Cardiac workload in patients with sleep-disordered breathing early after acute myocardial infarction.

BACKGROUND: Sleep-disordered breathing (SDB) may promote an increase in cardiac workload early after acute myocardial infarction (AMI). We tested the hypothesis that in the early phase after AMI, SDB is associated with increased 24-h arterial BP, heart rate (HR), and, thus, cardiac workload.

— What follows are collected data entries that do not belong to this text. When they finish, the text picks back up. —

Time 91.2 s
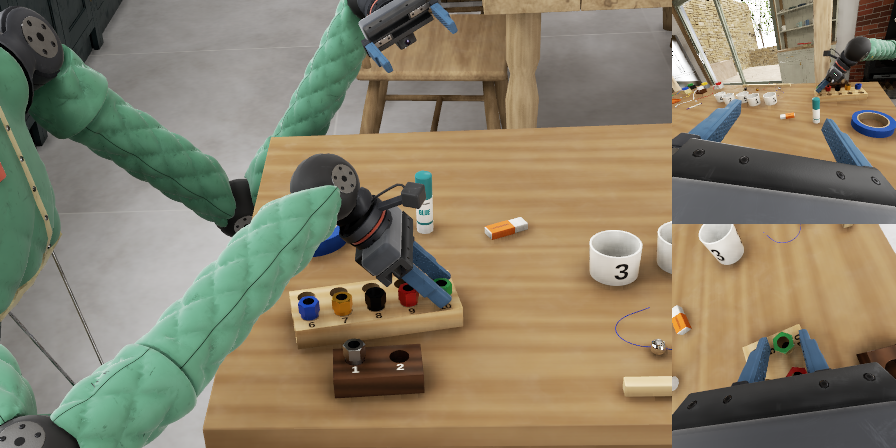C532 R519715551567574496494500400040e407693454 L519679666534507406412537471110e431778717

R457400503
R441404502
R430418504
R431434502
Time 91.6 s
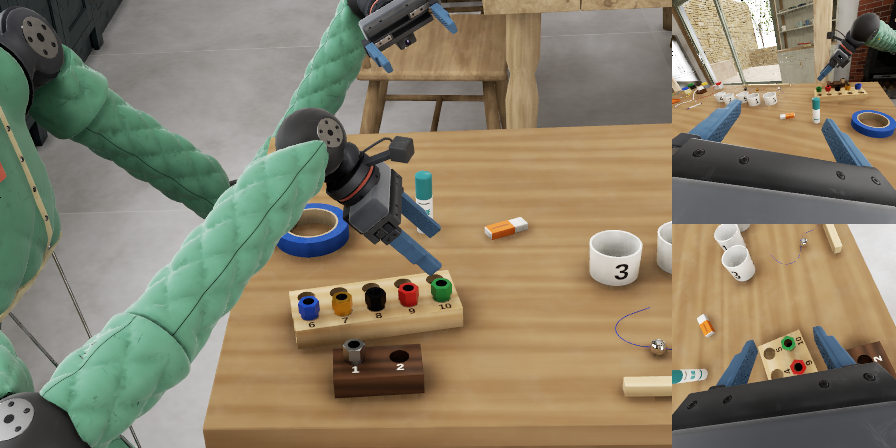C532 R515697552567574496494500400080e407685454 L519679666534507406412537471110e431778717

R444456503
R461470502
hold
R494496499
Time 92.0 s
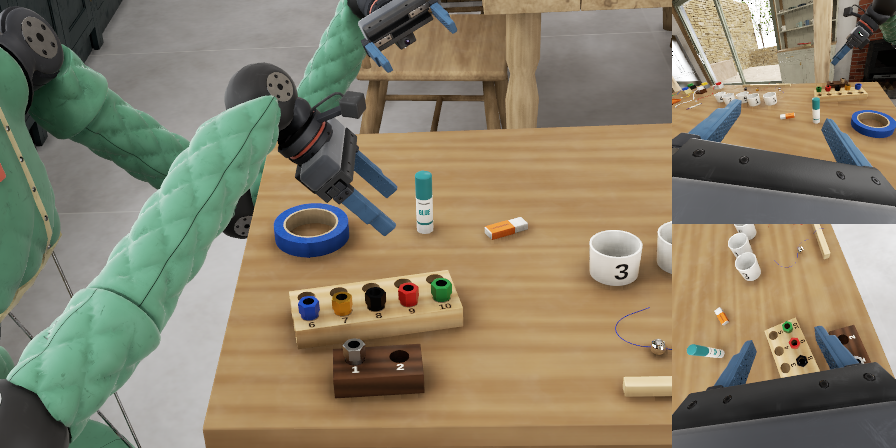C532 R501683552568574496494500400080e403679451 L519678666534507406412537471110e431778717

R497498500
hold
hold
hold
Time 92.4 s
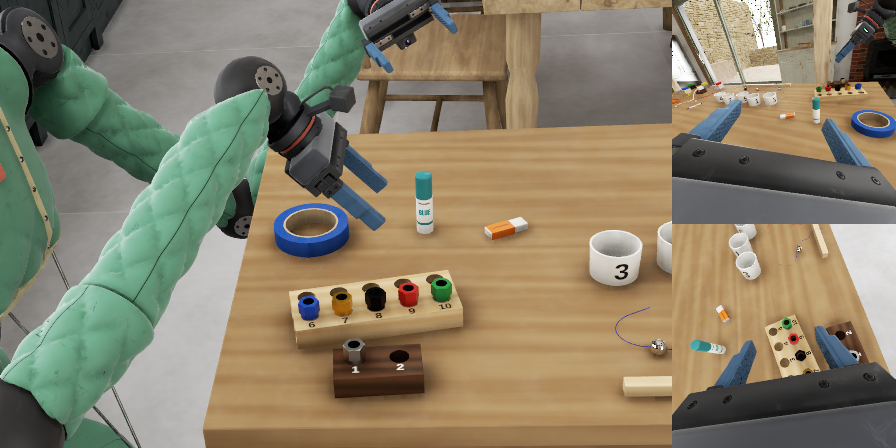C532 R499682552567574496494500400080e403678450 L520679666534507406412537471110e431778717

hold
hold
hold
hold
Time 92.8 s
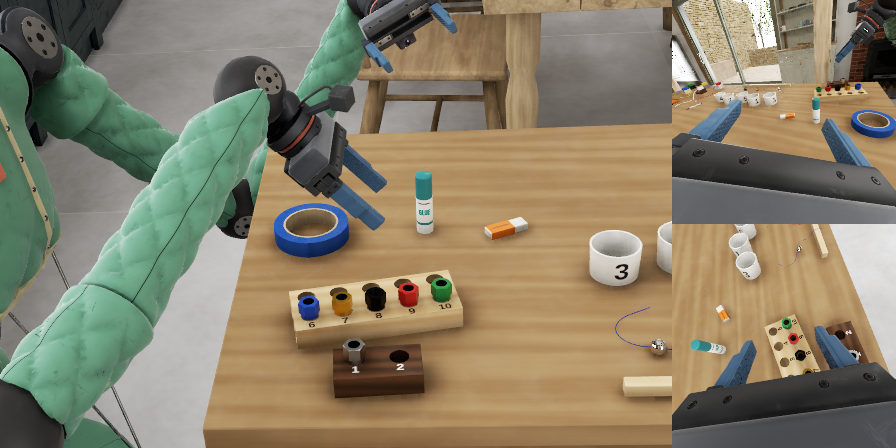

METHODS: In this prospective study, 55 consecutive patients with AMI and subsequent percutaneous coronary intervention (78% men; mean age, 54 ± 10 y; mean BMI, 28.3 ± 3.6 kg/m²; mean left ventricular ejection fraction [LVEF], 47% ± 8%) underwent polysomnography and 24-h ambulatory BP and heart rate monitoring within 5 days after MI. Cardiac workload was calculated as systolic BP multiplied by HR. The presence of SDB was defined as ≥ 10 apneas and hypopneas per hour of sleep. RESULTS: Fifty-five percent of the patients had SDB, of which 40% was predominantly central in nature. Patients with SDB had higher 24-h HR and systolic and diastolic BP compared with those without SDB (115 vs 108 mm Hg, P = .029; 71 vs 67 mm Hg, P = .034; 69 vs 64 beats/min, P = .050, respectively). Use of antihypertensive medication and ß-receptor blockers was similar in both groups. In a multivariate linear regression analysis, SDB was significantly associated with an increased 24-h cardiac workload (ß-coefficient, 0.364; 95% CI, 0.071-0.657; P = .016), independently of age, sex, BMI, LVEF, and antihypertensive medication. CONCLUSION: Patients with AMI and SDB have significantly increased 24-h BP, HR, and cardiac workload. Treatment of SDB may be a valuable nonpharmacologic approach to lower cardiac workload in these patients.